Laila dio un paso atrás y se sentó en la tabla desde la que dirigía el bote cada noche. Un mes. Ella había tenido una noche para digerir lo que había descubierto y Sol había pasado un mes sin hablarle, sin saber cómo se sentía. Le había ofrecido cortar la noche por una revelación y ganó un mes para pensar, para especular sobre las consecuencias. Laila no lo habría soportado. Laila habría perdido la cordura creyendo que su hermana la detestaba si hubiera estado en su lugar.
—¿Me sentiste entrar esta tarde?
Sol asintió. La mano que se pegaba a su abdomen se hundió un poco más en la tela.
—¿Me escuchaste? Te hablé cuando te sentí.
—No.
Evitó recuperar el recuerdo de esa tarde, enterrado bajo capas de negación familiar. Evitó que su expresión delatara el miedo que sentía.
—Te llamé porque a mí también me advirtió. Salió todo mal y tenía miedo de no poder hablar con vos de nuevo. No quiero que me odies.

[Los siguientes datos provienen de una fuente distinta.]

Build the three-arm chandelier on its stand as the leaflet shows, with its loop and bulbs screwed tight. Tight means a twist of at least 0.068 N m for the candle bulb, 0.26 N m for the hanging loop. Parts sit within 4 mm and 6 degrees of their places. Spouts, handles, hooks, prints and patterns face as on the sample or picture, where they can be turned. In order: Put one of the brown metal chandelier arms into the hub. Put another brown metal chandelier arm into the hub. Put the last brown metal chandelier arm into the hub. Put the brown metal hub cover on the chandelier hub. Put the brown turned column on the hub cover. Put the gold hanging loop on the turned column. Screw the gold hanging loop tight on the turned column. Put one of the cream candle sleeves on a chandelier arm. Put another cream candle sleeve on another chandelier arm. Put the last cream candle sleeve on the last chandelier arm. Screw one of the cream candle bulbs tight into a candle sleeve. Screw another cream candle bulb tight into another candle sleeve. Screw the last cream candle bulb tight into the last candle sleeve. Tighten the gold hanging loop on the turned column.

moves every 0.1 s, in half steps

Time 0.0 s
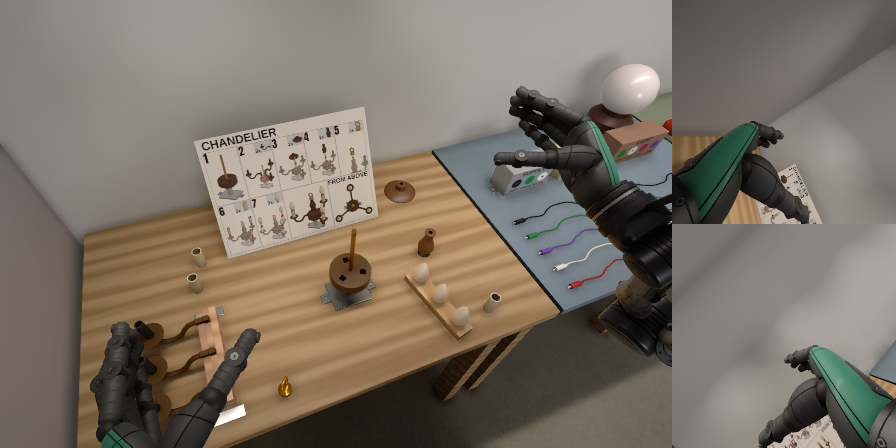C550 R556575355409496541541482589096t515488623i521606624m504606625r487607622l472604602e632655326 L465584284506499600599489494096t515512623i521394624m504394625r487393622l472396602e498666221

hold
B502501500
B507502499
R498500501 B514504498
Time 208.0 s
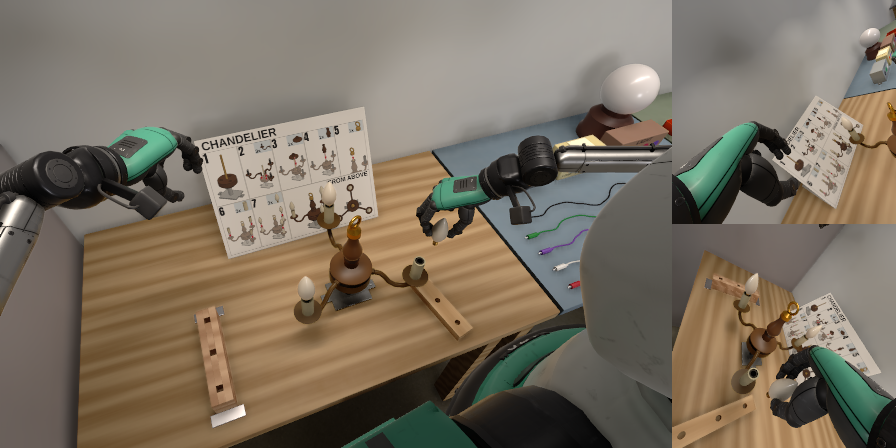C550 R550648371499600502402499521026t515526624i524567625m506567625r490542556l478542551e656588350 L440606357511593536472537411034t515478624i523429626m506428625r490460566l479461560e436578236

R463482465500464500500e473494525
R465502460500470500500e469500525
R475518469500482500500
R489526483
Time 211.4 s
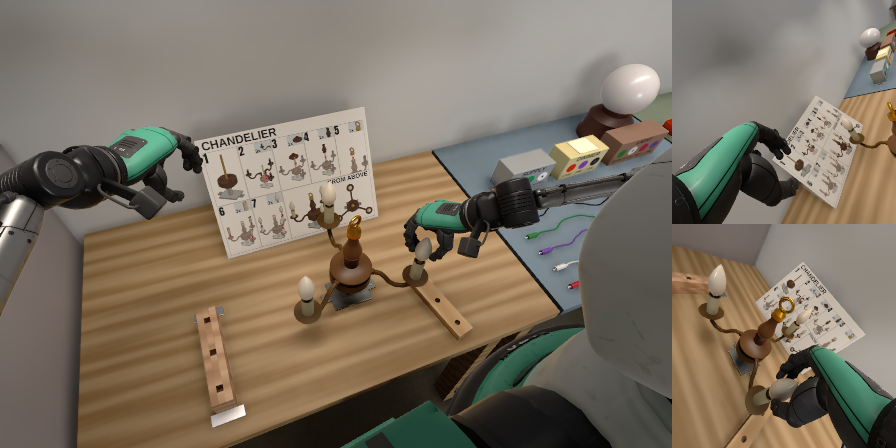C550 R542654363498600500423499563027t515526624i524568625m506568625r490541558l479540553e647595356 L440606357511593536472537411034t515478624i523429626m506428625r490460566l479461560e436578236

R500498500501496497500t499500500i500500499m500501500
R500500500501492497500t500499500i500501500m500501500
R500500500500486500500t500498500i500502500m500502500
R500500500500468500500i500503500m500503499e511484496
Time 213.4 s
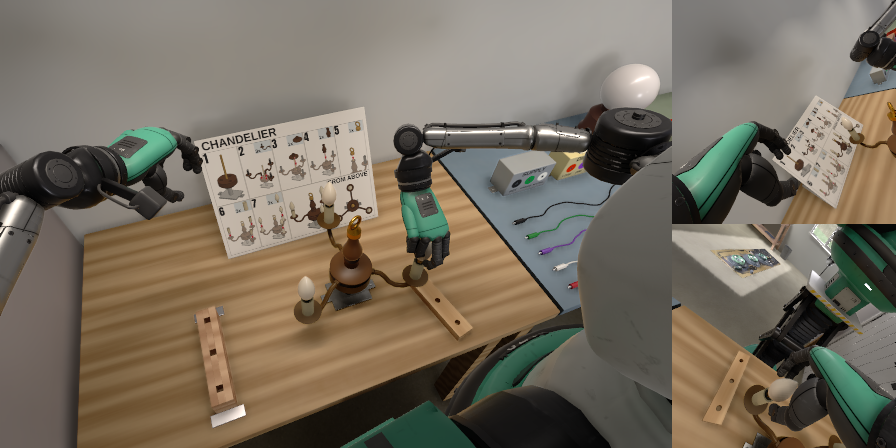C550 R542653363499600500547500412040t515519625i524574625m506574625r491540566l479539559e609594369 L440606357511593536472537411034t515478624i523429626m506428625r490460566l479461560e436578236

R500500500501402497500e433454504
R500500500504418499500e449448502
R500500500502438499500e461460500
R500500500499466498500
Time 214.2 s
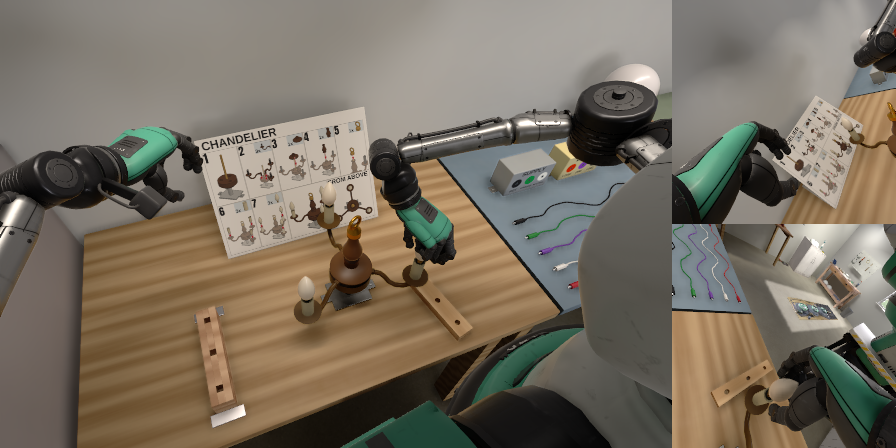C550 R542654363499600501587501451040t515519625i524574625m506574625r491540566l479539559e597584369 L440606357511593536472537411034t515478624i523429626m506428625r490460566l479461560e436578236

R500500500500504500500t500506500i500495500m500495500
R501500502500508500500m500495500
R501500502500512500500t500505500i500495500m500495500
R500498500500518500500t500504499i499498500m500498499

Laila negó despacio. Apoyo los codos en las rodillas; la sien, sobre la punta de los dedos. Miró el suelo oscuro del bote de madera.
—Si pensás que puedo tener un problema con vos por Mateo... Ni siquiera puedo tener un problema con él por vos. No, tonta. No lo conocía cuando pasó.
—Pero te importa que haya pasado.
No le podía mentir. No cuando la mirada de su hermana era capaz de develar sus intenciones.
—Me jode que no me lo haya dicho, nada más. Y otras cosas que no tienen nada que ver con vos y que me molestaban de antes.
Sol cerró los ojos, asintió en un movimiento rápido. Le temblaba la voz.
—No es asunto mío y no me tengo que meter, ¿no?
—Preferiría que no.
Cuadrar a Mateo y a Sol en una misma imagen era una tarea que su mente había catalogado como imposible. Podía trazar el camino de las intenciones de su hermana, imaginar cómo se sentía cuando lo conoció basándose en los mensajes que Laila recibía. Podía pretender que entendía el ánimo de Mateo si consideraba lo poco que sabía sobre su ex, visualizarlo reflexivo en la barra de un bar, sentir curiosidad por su presencia. Podía descifrar las razones que los habían llevado a conocerse, pero, aun así, no podía unir las dos imágenes en su mente y hablar con Sol sobre Mateo. No cuando una parte de ella quería mentirse y creer que la preocupación de Mateo era genuina y que ella marcaba una diferencia.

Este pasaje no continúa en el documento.